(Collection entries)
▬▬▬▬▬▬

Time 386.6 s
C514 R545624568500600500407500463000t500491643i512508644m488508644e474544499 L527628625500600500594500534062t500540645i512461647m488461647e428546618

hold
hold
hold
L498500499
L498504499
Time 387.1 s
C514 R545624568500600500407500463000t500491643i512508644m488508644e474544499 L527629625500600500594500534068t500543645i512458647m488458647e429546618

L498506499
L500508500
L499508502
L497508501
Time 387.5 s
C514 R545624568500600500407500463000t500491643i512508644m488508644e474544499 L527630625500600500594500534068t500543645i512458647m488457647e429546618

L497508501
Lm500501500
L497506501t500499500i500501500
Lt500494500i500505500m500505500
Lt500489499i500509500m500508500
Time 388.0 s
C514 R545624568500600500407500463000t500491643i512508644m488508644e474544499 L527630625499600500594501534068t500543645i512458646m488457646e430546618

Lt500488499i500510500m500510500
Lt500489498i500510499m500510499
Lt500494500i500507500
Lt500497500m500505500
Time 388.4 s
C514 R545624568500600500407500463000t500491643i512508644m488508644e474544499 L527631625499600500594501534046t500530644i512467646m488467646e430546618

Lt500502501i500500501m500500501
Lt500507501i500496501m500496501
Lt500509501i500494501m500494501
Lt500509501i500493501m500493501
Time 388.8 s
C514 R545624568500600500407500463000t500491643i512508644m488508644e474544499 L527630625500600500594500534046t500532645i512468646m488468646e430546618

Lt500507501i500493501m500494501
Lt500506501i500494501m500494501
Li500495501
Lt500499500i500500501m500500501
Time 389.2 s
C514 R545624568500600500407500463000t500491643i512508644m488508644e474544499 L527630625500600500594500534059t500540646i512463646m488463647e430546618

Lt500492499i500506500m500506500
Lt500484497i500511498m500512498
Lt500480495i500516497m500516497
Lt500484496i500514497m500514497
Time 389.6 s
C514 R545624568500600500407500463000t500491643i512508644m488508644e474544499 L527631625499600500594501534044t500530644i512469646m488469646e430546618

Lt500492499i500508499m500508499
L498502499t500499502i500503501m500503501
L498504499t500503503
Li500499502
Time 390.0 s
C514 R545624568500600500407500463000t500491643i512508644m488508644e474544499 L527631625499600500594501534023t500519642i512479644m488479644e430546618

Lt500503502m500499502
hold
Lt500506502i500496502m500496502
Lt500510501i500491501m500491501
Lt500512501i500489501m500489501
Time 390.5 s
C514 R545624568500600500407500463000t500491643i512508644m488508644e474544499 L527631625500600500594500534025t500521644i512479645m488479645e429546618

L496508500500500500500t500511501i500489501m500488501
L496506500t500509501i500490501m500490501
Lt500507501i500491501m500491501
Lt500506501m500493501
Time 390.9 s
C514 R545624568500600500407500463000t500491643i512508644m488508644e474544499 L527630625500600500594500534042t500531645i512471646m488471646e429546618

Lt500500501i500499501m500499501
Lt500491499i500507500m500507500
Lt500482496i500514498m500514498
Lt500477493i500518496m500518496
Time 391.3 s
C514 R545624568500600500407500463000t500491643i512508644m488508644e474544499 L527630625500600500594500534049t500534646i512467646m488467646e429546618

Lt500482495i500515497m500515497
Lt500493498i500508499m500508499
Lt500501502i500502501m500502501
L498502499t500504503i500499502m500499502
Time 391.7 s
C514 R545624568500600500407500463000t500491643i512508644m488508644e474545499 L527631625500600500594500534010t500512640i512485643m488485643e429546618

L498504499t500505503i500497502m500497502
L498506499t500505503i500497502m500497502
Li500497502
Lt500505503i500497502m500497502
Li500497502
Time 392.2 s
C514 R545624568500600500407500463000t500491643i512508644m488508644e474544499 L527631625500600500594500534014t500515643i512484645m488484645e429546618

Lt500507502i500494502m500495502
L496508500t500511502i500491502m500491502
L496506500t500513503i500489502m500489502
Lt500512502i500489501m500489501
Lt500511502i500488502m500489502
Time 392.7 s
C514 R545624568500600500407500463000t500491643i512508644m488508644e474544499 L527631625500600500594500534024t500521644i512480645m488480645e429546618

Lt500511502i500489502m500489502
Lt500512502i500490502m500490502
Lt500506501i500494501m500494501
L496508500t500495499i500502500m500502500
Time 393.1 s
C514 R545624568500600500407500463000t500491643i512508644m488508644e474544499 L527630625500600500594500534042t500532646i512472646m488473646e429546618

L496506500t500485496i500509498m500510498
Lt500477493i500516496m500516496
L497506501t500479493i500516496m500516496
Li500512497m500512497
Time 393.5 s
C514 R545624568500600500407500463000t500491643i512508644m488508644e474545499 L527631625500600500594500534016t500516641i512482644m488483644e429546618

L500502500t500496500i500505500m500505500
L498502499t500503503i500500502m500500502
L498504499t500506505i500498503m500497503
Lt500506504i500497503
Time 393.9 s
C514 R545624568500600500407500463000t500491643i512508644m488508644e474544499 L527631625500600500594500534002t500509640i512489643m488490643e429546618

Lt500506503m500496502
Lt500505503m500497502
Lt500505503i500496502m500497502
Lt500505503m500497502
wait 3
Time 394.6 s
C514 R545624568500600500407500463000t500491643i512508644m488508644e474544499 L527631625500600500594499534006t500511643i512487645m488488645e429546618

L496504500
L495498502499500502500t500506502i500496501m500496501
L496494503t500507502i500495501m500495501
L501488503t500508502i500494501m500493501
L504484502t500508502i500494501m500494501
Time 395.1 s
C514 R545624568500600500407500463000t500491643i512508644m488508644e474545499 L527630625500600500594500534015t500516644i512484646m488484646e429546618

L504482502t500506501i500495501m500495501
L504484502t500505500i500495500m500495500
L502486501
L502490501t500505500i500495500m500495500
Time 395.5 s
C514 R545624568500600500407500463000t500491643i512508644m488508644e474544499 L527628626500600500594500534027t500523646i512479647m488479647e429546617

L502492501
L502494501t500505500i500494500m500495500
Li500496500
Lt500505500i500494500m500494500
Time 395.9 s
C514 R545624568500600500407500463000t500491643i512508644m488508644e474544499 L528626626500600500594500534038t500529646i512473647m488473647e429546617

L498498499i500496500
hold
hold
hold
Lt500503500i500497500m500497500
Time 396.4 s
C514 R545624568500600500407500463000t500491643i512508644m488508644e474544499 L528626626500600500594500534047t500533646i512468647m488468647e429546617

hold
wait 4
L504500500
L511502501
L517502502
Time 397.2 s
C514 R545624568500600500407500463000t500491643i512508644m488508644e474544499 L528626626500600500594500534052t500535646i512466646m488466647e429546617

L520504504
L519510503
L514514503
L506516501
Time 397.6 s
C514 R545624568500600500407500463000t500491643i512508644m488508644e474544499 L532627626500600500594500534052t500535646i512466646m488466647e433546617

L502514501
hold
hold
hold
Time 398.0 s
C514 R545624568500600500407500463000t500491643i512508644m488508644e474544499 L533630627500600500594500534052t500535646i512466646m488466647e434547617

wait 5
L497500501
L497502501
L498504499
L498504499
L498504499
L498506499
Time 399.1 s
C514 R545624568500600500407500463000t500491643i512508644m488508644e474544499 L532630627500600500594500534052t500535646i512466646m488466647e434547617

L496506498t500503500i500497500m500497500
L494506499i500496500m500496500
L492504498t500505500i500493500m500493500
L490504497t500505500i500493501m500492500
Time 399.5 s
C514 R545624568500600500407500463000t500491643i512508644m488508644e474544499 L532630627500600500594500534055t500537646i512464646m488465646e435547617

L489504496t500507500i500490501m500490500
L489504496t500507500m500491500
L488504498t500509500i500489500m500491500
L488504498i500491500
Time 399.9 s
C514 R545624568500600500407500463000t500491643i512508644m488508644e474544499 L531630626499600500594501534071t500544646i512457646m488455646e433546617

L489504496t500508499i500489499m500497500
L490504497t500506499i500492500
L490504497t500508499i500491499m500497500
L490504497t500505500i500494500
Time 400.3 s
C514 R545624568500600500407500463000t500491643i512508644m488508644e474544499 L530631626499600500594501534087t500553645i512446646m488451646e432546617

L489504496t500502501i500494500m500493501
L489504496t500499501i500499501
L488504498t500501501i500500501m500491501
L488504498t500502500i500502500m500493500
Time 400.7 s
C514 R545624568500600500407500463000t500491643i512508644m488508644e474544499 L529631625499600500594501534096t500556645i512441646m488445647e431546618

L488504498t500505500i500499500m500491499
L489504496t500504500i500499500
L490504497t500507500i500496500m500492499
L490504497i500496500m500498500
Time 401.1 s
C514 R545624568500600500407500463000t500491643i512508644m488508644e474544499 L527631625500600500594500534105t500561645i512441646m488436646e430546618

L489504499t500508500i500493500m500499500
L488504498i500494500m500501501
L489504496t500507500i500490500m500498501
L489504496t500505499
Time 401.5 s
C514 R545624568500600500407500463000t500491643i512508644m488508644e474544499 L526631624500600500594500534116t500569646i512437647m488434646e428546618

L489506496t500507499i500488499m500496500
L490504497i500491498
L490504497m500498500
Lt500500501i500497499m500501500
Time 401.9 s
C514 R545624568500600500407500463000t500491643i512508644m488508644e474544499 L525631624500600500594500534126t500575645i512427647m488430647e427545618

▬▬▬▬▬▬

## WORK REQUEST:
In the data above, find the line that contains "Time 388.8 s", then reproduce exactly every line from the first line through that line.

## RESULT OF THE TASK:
Time 386.6 s
C514 R545624568500600500407500463000t500491643i512508644m488508644e474544499 L527628625500600500594500534062t500540645i512461647m488461647e428546618

hold
hold
hold
L498500499
L498504499
Time 387.1 s
C514 R545624568500600500407500463000t500491643i512508644m488508644e474544499 L527629625500600500594500534068t500543645i512458647m488458647e429546618

L498506499
L500508500
L499508502
L497508501
Time 387.5 s
C514 R545624568500600500407500463000t500491643i512508644m488508644e474544499 L527630625500600500594500534068t500543645i512458647m488457647e429546618

L497508501
Lm500501500
L497506501t500499500i500501500
Lt500494500i500505500m500505500
Lt500489499i500509500m500508500
Time 388.0 s
C514 R545624568500600500407500463000t500491643i512508644m488508644e474544499 L527630625499600500594501534068t500543645i512458646m488457646e430546618

Lt500488499i500510500m500510500
Lt500489498i500510499m500510499
Lt500494500i500507500
Lt500497500m500505500
Time 388.4 s
C514 R545624568500600500407500463000t500491643i512508644m488508644e474544499 L527631625499600500594501534046t500530644i512467646m488467646e430546618

Lt500502501i500500501m500500501
Lt500507501i500496501m500496501
Lt500509501i500494501m500494501
Lt500509501i500493501m500493501
Time 388.8 s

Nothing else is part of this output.